それからしばらくして、解放されたしろと少女は俺たちの前で並んでいた。
「……で、その子は?」
「私はアリス!」
「わたしとあのふたりでありすをたすけた」
「ん。ありがと!」
「えっと、どういたしまして」
「あ、ああ。どういたしまして」
ってことは、あの屋敷にいた少女か。ちゃんと髪も整えられて、ぼろぼろの服からきれいな服に変わって、見た目が大きく変わっている。
「すごっ!めちゃくちゃ可愛いじゃん!」
「ふふん」
祈に褒められた少女はどや顔を披露している。これくらい小さくて純粋な子だと可愛いな。フィーネ、しろは置いておいて。
「すごいしつれいなことおもったでしょ?」
「あんまり気にすんなって」
察しのいい幼女はかわいげがないな。
「つっこみいれたあともつづけないで」
「いや、察してもそこはスルーしろよ」
「むー、楽しそう!」
俺としろが雑談していると、アリスがそれにやきもちを焼いて突撃する。
「はぁ、しかたないか」
「おー、しろって子供になつかれやすいんだね!」
「子供じゃない!」
しろに突撃をかました直後に、その標的を祈に変更する。
「さわがしい」
「そんなもんだろ」
祈、しろは子供に好かれやすそうだもんな。祈は性格的に、しろは見た目的に。
「ねえ、おんなじつっこみはしたくない」
こんな性格じゃ、子供には好かれないよな、やっぱり。
「ふぃー、疲れた~」
散々、祈と遊んだあとアリスはしろに駆け寄ってくる。
「えぇ……」
そして、アリスはしろの頭の上に乗りかかる。さも、そこが定位置であるように。
「……しかたない、このまませつめいをはじめる」
「それでいいんだ」
甘いな。ものすごく。これは子供に好かれるかもしれない。
「とりあえず、さっきのもぎせんをみてた」
「あ、見られてたんだ」
「そう。で、いのりはまあ、いいかんじ。もんだいはみらい」
「はい!なんでしょうか!」
じろりと、俺を睨みつけるしろ。
「たんじゅんにぎじゅつぶそくすぎる」
「そうでしょ?油断も多いし、経験不足もあると思う」
「ん。それもある」
「ま、どれもこれもまだ入りたてだからって言えばそうじゃない?」
「ん。わたしもそこまではもとめるつもりはない。
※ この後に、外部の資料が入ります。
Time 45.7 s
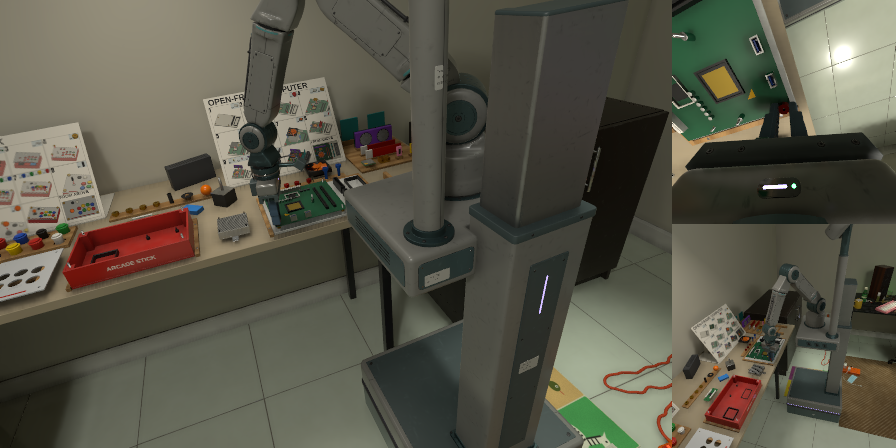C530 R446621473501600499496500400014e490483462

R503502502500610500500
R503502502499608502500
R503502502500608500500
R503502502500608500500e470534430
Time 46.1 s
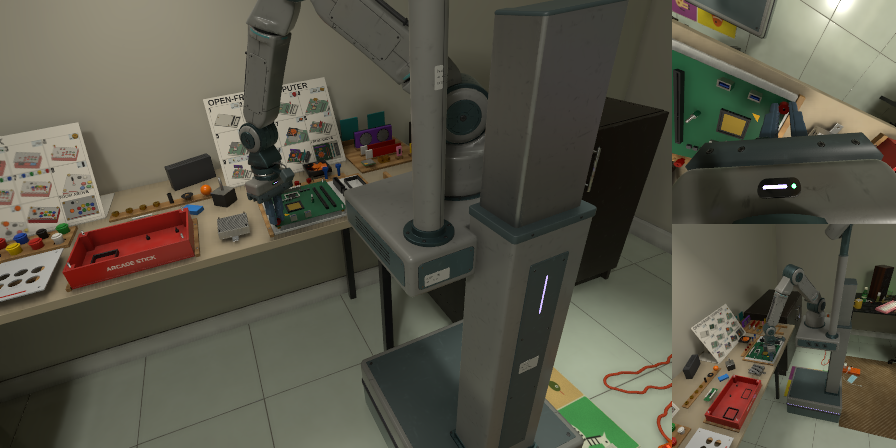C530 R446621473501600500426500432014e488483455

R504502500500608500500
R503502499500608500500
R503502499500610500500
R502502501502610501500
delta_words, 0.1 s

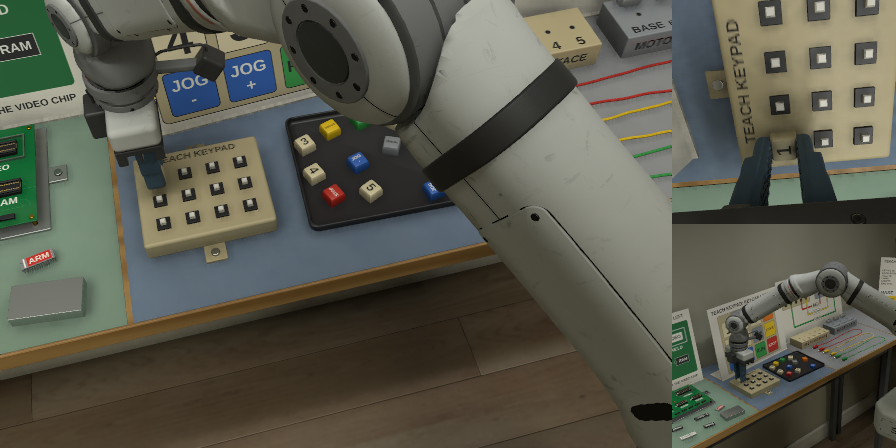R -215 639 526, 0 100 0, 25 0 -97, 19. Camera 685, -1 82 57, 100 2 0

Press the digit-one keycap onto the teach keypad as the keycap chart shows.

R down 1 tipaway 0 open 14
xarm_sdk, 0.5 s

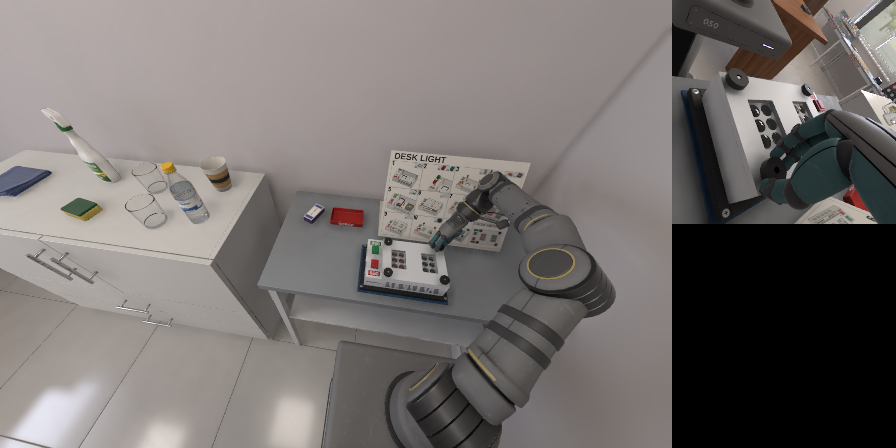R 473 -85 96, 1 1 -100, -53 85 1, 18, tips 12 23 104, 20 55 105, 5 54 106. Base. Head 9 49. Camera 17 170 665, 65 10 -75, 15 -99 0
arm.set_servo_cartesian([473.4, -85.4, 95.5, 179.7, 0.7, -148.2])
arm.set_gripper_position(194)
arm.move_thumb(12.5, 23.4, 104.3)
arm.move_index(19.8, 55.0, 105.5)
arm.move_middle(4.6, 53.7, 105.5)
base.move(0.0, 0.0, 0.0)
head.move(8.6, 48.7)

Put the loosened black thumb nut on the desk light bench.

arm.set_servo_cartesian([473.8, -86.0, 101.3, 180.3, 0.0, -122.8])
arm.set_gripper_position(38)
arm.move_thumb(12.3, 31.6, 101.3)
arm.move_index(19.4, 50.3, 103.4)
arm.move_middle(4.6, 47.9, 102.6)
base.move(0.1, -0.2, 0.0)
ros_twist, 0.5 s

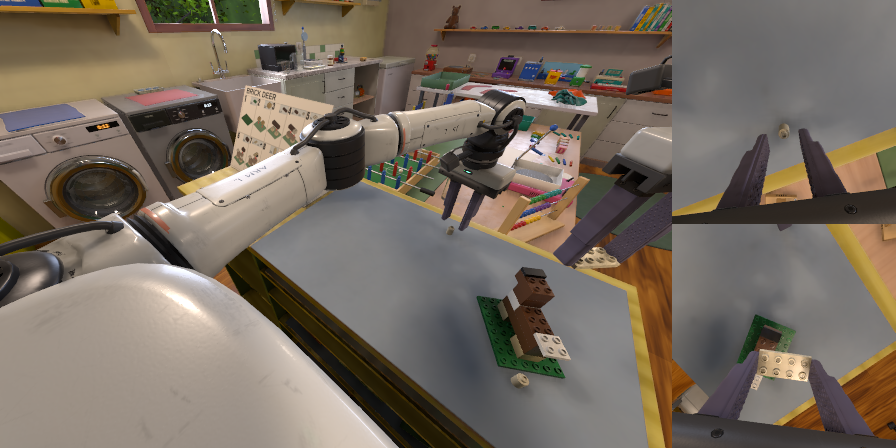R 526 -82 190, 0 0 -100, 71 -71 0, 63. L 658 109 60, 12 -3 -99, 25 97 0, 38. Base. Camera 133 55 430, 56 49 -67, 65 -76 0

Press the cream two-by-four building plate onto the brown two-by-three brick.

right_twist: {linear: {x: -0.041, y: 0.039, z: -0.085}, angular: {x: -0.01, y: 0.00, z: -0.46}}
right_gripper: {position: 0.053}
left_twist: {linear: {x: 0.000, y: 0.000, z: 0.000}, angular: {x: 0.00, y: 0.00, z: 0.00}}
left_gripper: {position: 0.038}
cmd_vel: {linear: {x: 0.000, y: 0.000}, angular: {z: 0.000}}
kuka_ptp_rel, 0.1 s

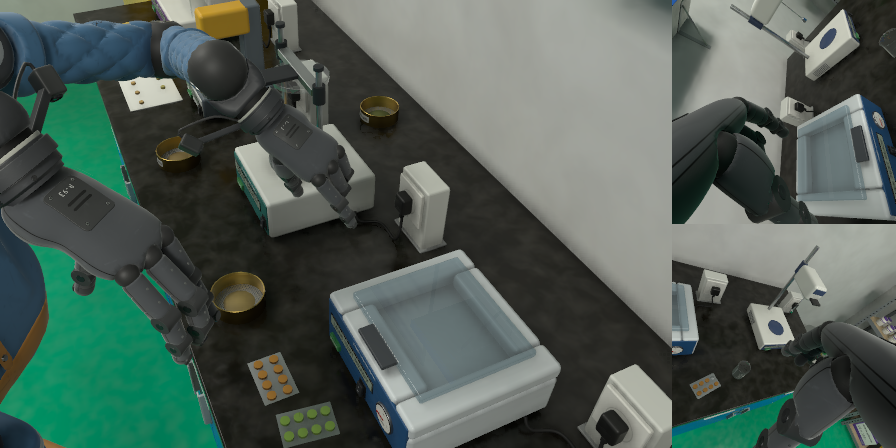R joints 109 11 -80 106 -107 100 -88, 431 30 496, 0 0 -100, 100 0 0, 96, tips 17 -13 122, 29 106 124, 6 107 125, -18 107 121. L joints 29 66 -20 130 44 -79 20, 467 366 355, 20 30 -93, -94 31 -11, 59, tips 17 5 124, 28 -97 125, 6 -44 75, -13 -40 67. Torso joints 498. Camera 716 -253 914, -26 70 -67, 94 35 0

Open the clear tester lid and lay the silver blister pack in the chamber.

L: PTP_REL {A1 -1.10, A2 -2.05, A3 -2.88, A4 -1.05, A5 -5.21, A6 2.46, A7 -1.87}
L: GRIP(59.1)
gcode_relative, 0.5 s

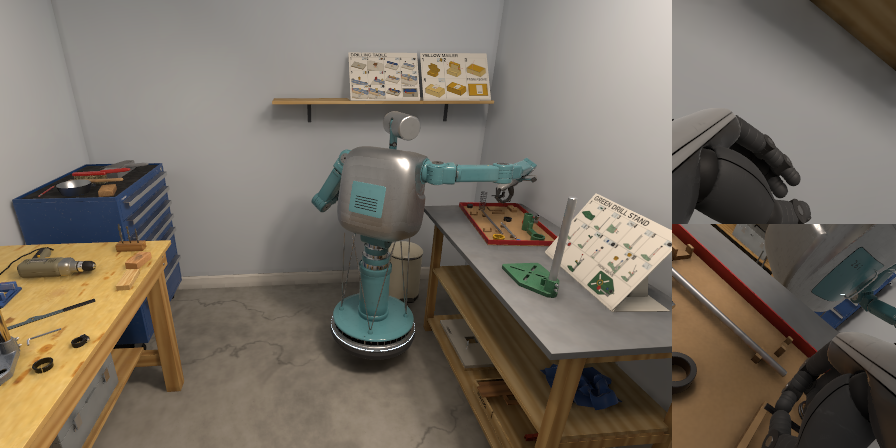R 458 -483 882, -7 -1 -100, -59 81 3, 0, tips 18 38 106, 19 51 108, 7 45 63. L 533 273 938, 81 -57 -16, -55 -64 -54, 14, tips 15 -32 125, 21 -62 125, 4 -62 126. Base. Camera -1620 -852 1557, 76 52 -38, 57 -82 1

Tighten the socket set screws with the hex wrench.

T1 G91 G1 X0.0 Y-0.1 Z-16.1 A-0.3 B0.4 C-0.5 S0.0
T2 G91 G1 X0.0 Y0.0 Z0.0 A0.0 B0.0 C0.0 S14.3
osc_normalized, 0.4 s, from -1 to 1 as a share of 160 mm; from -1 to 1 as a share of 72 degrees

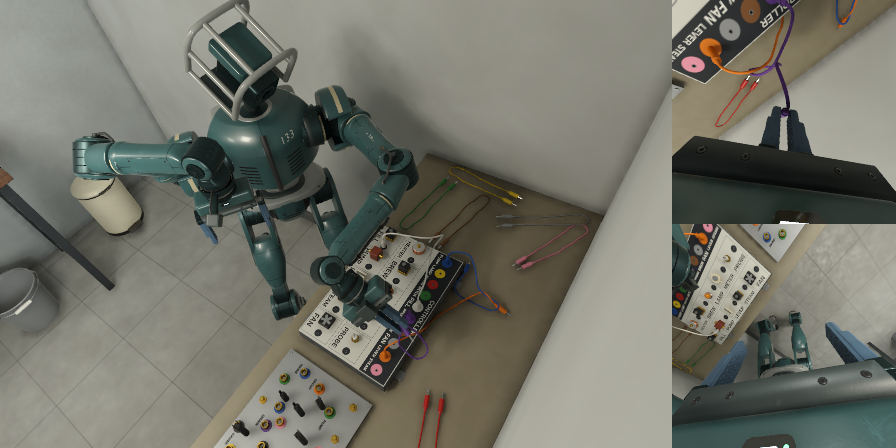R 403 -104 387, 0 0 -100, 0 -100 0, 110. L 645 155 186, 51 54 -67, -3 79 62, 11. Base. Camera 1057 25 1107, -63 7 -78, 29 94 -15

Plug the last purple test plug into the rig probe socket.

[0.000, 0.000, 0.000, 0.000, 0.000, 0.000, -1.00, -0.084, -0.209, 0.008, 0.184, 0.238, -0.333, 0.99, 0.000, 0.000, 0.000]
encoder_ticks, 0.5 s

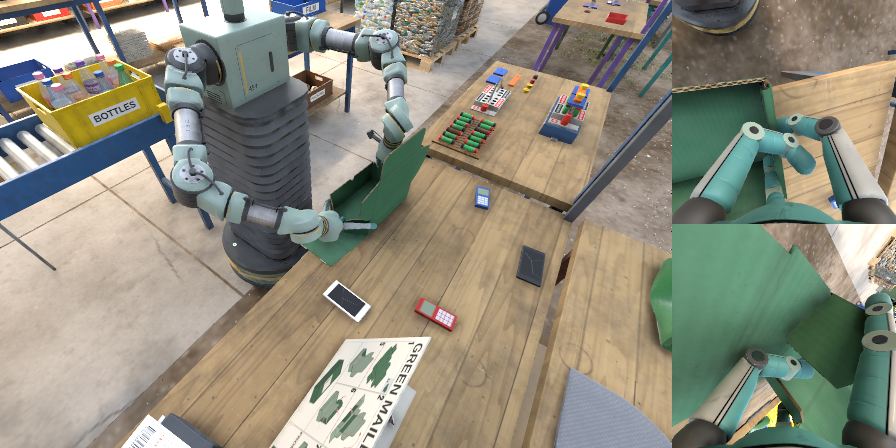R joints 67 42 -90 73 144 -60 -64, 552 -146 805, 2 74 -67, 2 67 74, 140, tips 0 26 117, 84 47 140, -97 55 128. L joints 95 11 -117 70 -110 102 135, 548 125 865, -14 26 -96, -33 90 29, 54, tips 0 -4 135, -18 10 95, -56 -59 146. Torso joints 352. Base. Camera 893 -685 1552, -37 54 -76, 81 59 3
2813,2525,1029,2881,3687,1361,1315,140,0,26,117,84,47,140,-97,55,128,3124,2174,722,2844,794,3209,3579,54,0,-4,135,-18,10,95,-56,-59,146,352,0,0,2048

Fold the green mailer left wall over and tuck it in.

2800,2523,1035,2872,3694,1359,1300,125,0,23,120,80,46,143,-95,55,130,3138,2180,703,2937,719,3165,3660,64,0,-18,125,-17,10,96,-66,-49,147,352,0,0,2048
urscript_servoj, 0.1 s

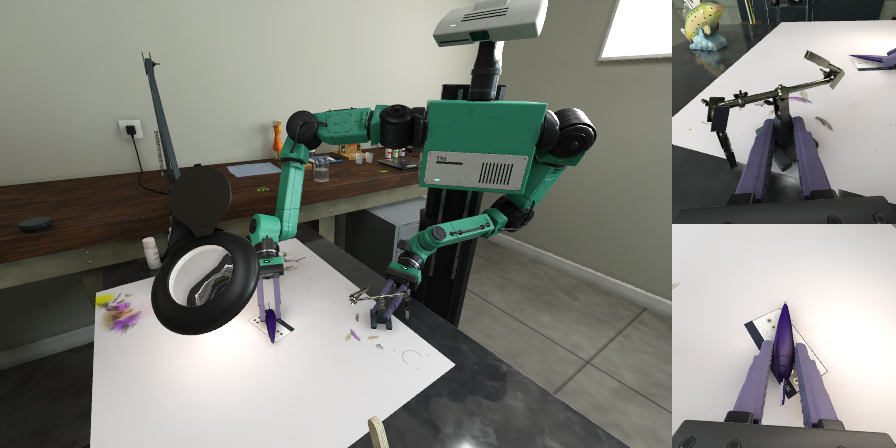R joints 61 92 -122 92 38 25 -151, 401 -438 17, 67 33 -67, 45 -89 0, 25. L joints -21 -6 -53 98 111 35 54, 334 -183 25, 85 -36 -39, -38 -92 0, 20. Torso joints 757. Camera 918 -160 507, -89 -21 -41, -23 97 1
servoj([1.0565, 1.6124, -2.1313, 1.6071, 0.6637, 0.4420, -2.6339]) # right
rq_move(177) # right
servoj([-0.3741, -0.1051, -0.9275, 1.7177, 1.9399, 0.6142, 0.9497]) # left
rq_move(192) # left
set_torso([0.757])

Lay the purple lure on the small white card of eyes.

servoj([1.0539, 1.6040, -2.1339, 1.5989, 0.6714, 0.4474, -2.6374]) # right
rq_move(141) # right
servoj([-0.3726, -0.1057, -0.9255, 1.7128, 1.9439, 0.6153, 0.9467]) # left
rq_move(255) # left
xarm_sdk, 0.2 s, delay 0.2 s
なかった」
「なかった?」
「たぶん、みらいのきょうかはゆうせんじこう。だから、いろいろおしえる」
「……なるほどね。それがリーダーの意志ってことね」
「そう。だから、いきなりにんむなんてやらせた」
「俺は活躍できなかったけどな」
「ん。それでいいの。わたしたちのかつどうないようをりかいしてもらうことがだいじだったんだとおもう」
「というわけで、強化計画を実施するのです!」
そんなこんなで、俺の特訓が開始されるのだった。